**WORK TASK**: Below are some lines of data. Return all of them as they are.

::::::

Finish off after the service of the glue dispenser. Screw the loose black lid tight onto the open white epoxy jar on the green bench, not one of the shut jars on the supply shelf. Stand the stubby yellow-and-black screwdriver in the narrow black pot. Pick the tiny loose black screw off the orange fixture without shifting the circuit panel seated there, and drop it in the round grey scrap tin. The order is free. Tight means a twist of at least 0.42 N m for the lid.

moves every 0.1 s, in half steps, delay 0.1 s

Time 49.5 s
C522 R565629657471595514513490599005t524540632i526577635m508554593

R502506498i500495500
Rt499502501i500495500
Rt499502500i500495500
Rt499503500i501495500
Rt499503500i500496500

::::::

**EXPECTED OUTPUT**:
Finish off after the service of the glue dispenser. Screw the loose black lid tight onto the open white epoxy jar on the green bench, not one of the shut jars on the supply shelf. Stand the stubby yellow-and-black screwdriver in the narrow black pot. Pick the tiny loose black screw off the orange fixture without shifting the circuit panel seated there, and drop it in the round grey scrap tin. The order is free. Tight means a twist of at least 0.42 N m for the lid.

moves every 0.1 s, in half steps, delay 0.1 s

Time 49.5 s
C522 R565629657471595514513490599005t524540632i526577635m508554593

R502506498i500495500
Rt499502501i500495500
Rt499502500i500495500
Rt499503500i501495500
Rt499503500i500496500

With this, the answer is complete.